String matching performance: gcc versus CPython
在研究Python和C++之间的性能权衡时,我设计了一个小例子,主要集中在一个哑子串匹配上。
下面是相关的C++:
1 2 3 4 | using std::string; std::vector<string> matches; std::copy_if(patterns.cbegin(), patterns.cend(), back_inserter(matches), [&fileContents] (const string &pattern) { return fileContents.find(pattern) != string::npos; } ); |
上面是用-O3建造的。
这里是Python:
1 2 | def getMatchingPatterns(patterns, text): return filter(text.__contains__, patterns) |
它们都采用一组大型的模式和输入文件,并使用哑子字符串搜索将模式列表过滤到文件中找到的模式。
版本包括:
- GCC-4.8.2(Ubuntu)和4.9.2(Cygwin)
- python-2.7.6(ubuntu)和2.7.8(cygwin)
令我惊讶的是演出。我在一个低规格的Ubuntu上运行,而python的速度快了20%。在中等规格的PC上,cygwin-python速度快了两倍。探查器显示,99%以上的周期用于字符串匹配(字符串复制和列表理解无关紧要)。

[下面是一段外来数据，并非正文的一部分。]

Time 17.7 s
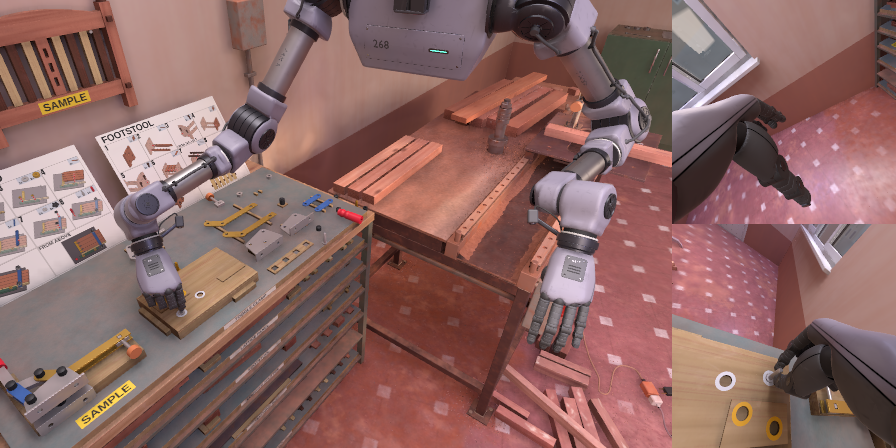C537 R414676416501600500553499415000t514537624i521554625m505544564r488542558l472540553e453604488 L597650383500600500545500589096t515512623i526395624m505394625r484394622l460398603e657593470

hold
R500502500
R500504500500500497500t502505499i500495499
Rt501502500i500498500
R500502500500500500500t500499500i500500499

显然,Python实现是原生C,并且我预期它和C++是大致相同的,但没有想到它是快的。
与GCC相比,任何有关CPython优化的见解都是最受欢迎的。
以下是完整的示例,供参考。输入只需要一组50K的htlms(在每个测试中都是从磁盘读取的,没有特殊的缓存):
Python:
1 2 3 4 5 6 7 8 9 10 11 12 13 14 15 16 17 | import sys def getMatchingPatterns(patterns, text): return filter(text.__contains__, patterns) def serialScan(filenames, patterns): return zip(filenames, [getMatchingPatterns(patterns, open(filename).read()) for filename in filenames]) if __name__ =="__main__": with open(sys.argv[1]) as filenamesListFile: filenames = filenamesListFile.read().split() with open(sys.argv[2]) as patternsFile: patterns = patternsFile.read().split() resultTuple = serialScan(filenames, patterns) for filename, patterns in resultTuple: print ': '.join([filename, ','.join(patterns)]) |
C++:
1 2 3 4 5 6 7 8 9 10 11 12 13 14 15 16 17 18 19 20 21 22 23 24 25 26 27 28 29 30 31 32 33 34 35 36 37 38 39 40 41 42 43 44 45 46 47 48 49 50 51 52 | #include <iostream> #include <iterator> #include <fstream> #include <string> #include <vector> #include <unordered_map> #include using namespace std; using MatchResult = unordered_map<string, vector<string>>; static const size_t PATTERN_RESERVE_DEFAULT_SIZE = 5000; MatchResult serialMatch(const vector<string> &filenames, const vector<string> &patterns) { MatchResult res; for (auto &filename : filenames) { ifstream file(filename); const string fileContents((istreambuf_iterator<char>(file)), istreambuf_iterator<char>()); vector<string> matches; std::copy_if(patterns.cbegin(), patterns.cend(), back_inserter(matches), [&fileContents] (const string &pattern) { return fileContents.find(pattern) != string::npos; } ); res.insert(make_pair(filename, std::move(matches))); } return res; } int main(int argc, char **argv) { vector<string> filenames; ifstream filenamesListFile(argv[1]); std::copy(istream_iterator<string>(filenamesListFile), istream_iterator<string>(), back_inserter(filenames)); vector<string> patterns; patterns.reserve(PATTERN_RESERVE_DEFAULT_SIZE); ifstream patternsFile(argv[2]); std::copy(istream_iterator<string>(patternsFile), istream_iterator<string>(), back_inserter(patterns)); auto matchResult = serialMatch(filenames, patterns); for (const auto &matchItem : matchResult) { cout << matchItem.first <<":"; for (const auto &matchString : matchItem.second) cout << matchString <<","; cout << endl; } } |
python 3.4代码
然后,
fast search/count implementation, based on a mix between boyer-
moore and horspool, with a few more bells and whistles on the top.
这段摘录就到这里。